I am not a photographer but I have a lot of photographs. Mostly food related ones. My photography modus operandi is simple; if I take dozens of photographs of the same subject, I just hope to get one decent one. It's lazy photography. I have a good camera but don't really know how to use it. I get tips from experts, which I promptly forget or just half remember. By fluke, occasionally, I manage a nice shot. But I don't know how I achieved it. I'm guessing many food bloggers know what I mean.
The photographs I have are on memory sticks, in mismanaged folders on my computer and hard disk. They appear miraculuosly on my apple products, in collections, as moments, in years and albums, streams and rolls - all over the place, without me allowing or knowing it most of the time. The same photograph could be in five different locations. I fear that the cyberspace police could apprehend me at any moment for being wasteful with space, a kind of megabyte hoarder with little regard for his cyber-footprint. I frequently feel guilty about this, and promise myself to take charge of the situation, to delve in to all those storage spaces and cull.
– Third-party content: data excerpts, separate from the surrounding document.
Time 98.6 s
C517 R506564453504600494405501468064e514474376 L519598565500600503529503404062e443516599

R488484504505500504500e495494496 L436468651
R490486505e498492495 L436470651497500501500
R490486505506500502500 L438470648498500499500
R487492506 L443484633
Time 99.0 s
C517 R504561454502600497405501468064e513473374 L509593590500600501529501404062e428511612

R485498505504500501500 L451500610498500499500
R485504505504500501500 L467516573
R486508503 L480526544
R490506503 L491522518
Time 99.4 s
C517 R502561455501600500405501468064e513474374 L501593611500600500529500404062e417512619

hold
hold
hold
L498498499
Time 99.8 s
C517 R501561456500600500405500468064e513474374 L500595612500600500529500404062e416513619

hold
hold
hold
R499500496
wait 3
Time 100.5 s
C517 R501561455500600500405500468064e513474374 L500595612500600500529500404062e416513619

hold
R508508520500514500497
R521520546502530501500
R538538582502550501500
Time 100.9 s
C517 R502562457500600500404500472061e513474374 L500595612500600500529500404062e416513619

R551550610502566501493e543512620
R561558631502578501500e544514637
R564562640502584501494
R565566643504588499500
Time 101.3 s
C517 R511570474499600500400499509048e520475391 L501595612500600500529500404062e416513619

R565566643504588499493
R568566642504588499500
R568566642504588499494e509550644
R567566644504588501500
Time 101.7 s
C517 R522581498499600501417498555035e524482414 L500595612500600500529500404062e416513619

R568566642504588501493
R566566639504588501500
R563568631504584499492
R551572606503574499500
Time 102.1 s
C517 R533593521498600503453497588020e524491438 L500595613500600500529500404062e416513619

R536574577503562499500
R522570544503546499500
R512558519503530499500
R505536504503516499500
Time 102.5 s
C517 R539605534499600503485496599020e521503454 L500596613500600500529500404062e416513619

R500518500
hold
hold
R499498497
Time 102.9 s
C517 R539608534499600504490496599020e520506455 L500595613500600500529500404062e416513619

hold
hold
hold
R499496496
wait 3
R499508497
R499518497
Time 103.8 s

But then I remember I've been blogging for 8+ years and travelling extensively for much of that time. I have twelve years of pictures from my time in Hanoi, too. It's not going to happen. Death would come first. So, allow me to leave the past pristine with my mess of crappy photographs (oh god, imagine if they existed in a physical sense - I'd hang myself!) and start anew with a pledge to cull as I go from now on. I'm intending to make better use of my subscription to flickr by regularly uploading the few decent photos I take as the rest get systematically clicked to wherever it is deleted photos end up. I don't need to know where or what that hell is, either!
In this new spirit, let me share some of my 'lucky shots' from this year's trip to Phnom Penh in Cambodia. As is our want, the god and I spent several hours in the markets there, specifically the Central Market and the Russian Market. We had a memorable seafood lunch of grilled squid, skewered king prawns and Angkor beer at the former and a wickedly greasy noodle dish crowned with a fried egg at the latter. We walked the fresh produce sections of both over and over again. I documented that experience at the time.
In looking back at the images, however, I noted the prevalence of the people of the market. There was the jewellery repairman who turned away from his soldering iron for a moment to light incense and offer bananas to his deities. There was the butcher sitting cross-legged in pink, camouflaged almost by the similar blush of her meat on hooks, examining her accounting figures in an exercise book. The beefy strongman on the market's periphery was looking up, taking a second from his unenviable task of ripping the visceral mass from the mantel of hundreds of squid. His stomach was dotted with ink.
The teenage boy butcher has worked up a sweat lifting his hatchet to deftly split the craniums of goats' heads. All these people are experts at what they do, masters of tasks they have perfected through practice and hard work.
Something I'm going to have to learn, to become a better photographer.